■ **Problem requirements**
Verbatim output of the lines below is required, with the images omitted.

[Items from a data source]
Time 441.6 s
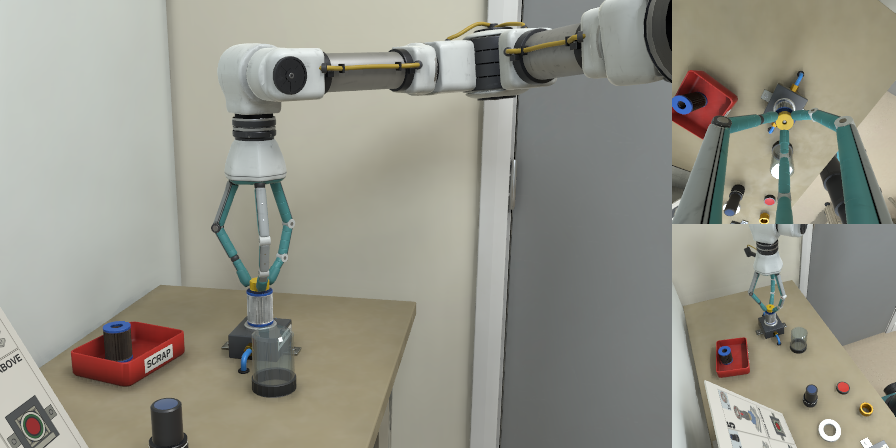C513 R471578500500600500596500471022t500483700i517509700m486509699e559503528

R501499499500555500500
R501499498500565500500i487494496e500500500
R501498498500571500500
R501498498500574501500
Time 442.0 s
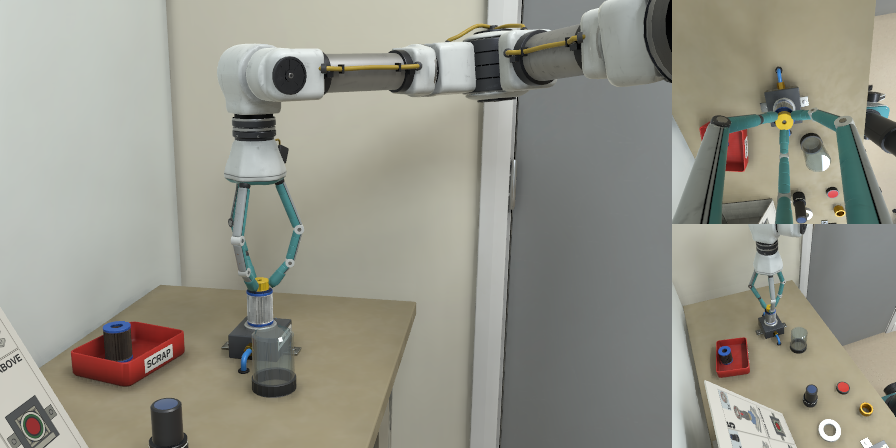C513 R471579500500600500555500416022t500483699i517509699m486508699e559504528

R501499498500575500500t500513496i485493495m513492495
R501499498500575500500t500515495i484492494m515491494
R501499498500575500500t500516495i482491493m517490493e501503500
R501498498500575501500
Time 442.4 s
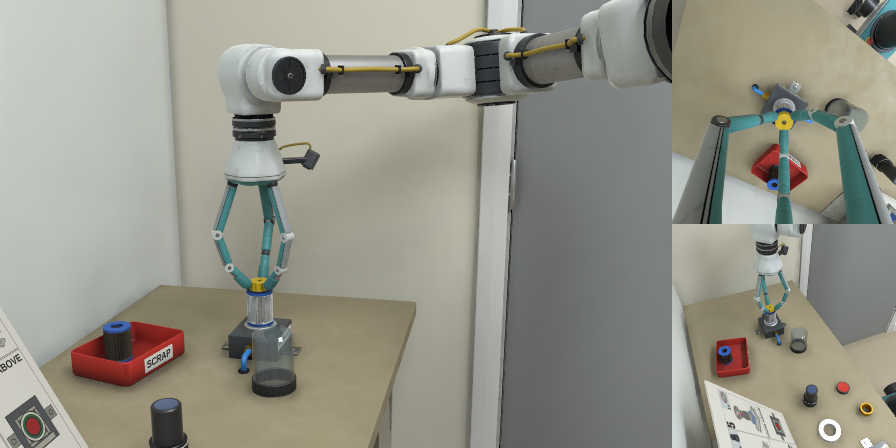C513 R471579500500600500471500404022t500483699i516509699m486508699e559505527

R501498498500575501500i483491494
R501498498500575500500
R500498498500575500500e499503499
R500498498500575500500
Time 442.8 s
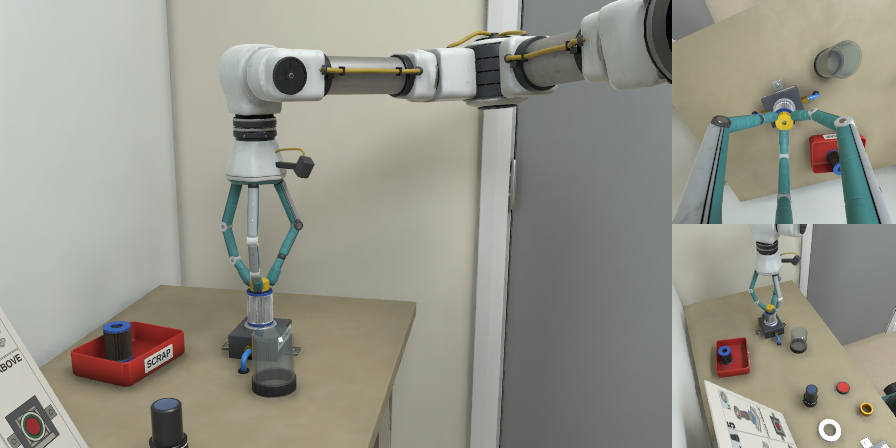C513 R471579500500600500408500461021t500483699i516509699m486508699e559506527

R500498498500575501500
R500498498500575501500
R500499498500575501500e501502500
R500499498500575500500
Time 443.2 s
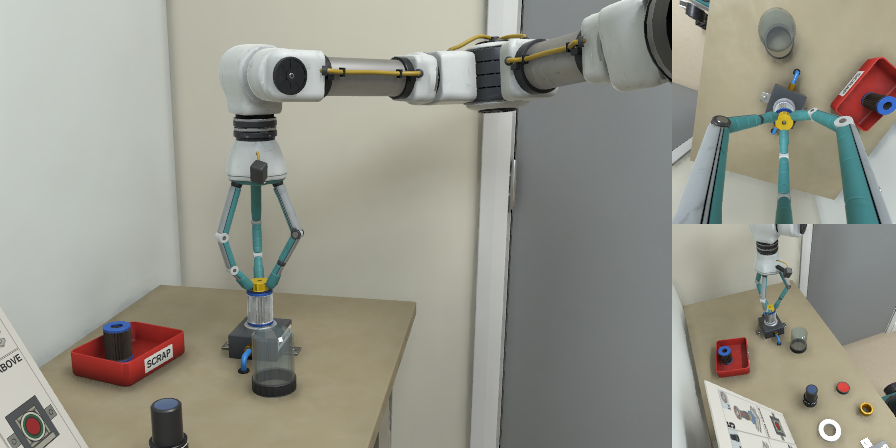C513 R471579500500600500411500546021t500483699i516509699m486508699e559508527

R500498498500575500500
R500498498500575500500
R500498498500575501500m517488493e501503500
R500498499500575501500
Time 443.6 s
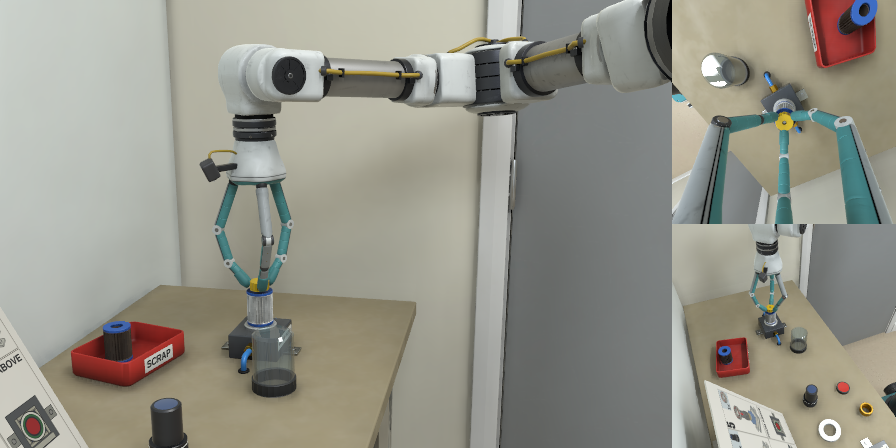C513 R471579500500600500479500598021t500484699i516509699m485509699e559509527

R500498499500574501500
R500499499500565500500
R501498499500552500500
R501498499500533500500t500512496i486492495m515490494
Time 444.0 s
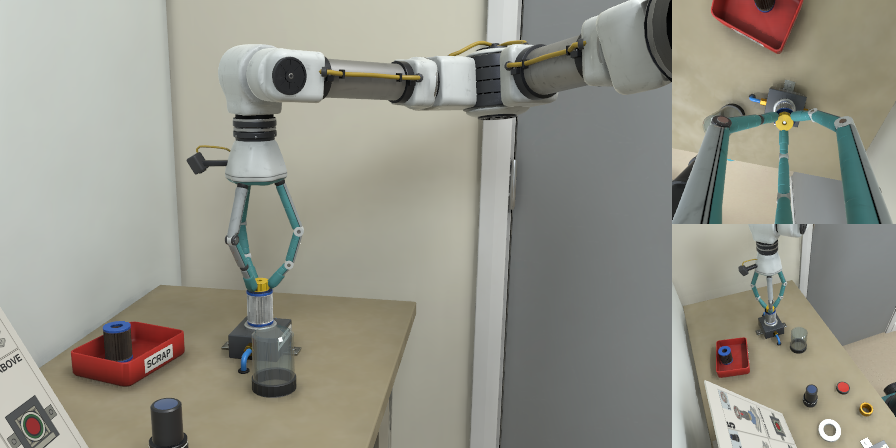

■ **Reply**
Time 441.6 s
C513 R471578500500600500596500471022t500483700i517509700m486509699e559503528

R501499499500555500500
R501499498500565500500i487494496e500500500
R501498498500571500500
R501498498500574501500
Time 442.0 s
C513 R471579500500600500555500416022t500483699i517509699m486508699e559504528

R501499498500575500500t500513496i485493495m513492495
R501499498500575500500t500515495i484492494m515491494
R501499498500575500500t500516495i482491493m517490493e501503500
R501498498500575501500
Time 442.4 s
C513 R471579500500600500471500404022t500483699i516509699m486508699e559505527

R501498498500575501500i483491494
R501498498500575500500
R500498498500575500500e499503499
R500498498500575500500
Time 442.8 s
C513 R471579500500600500408500461021t500483699i516509699m486508699e559506527

R500498498500575501500
R500498498500575501500
R500499498500575501500e501502500
R500499498500575500500
Time 443.2 s
C513 R471579500500600500411500546021t500483699i516509699m486508699e559508527

R500498498500575500500
R500498498500575500500
R500498498500575501500m517488493e501503500
R500498499500575501500
Time 443.6 s
C513 R471579500500600500479500598021t500484699i516509699m485509699e559509527

R500498499500574501500
R500499499500565500500
R501498499500552500500
R501498499500533500500t500512496i486492495m515490494
Time 444.0 s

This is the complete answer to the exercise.